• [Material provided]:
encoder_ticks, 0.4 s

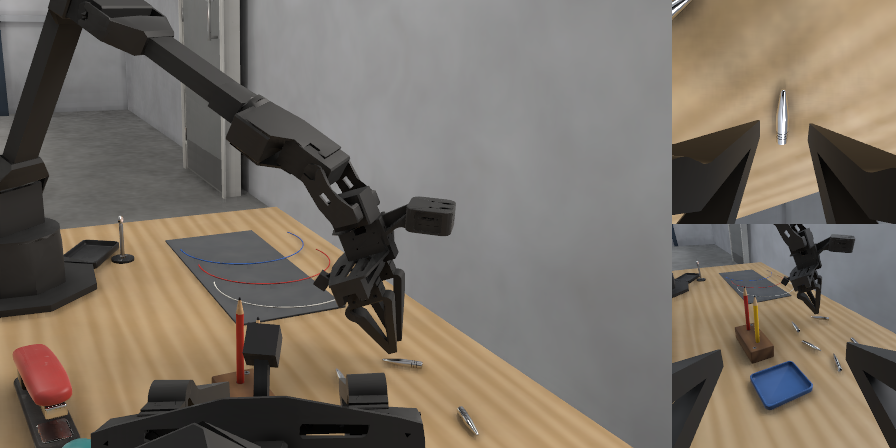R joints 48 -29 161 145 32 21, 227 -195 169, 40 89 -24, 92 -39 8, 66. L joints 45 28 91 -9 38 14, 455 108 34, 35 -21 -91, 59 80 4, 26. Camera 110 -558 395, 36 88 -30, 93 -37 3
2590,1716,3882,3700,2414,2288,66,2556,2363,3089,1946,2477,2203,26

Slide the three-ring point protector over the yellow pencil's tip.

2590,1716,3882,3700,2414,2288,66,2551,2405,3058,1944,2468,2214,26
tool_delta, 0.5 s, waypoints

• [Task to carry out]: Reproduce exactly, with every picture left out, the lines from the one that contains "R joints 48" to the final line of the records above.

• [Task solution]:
R joints 48 -29 161 145 32 21, 227 -195 169, 40 89 -24, 92 -39 8, 66. L joints 45 28 91 -9 38 14, 455 108 34, 35 -21 -91, 59 80 4, 26. Camera 110 -558 395, 36 88 -30, 93 -37 3
2590,1716,3882,3700,2414,2288,66,2556,2363,3089,1946,2477,2203,26

Slide the three-ring point protector over the yellow pencil's tip.

2590,1716,3882,3700,2414,2288,66,2551,2405,3058,1944,2468,2214,26
tool_delta, 0.5 s, waypoints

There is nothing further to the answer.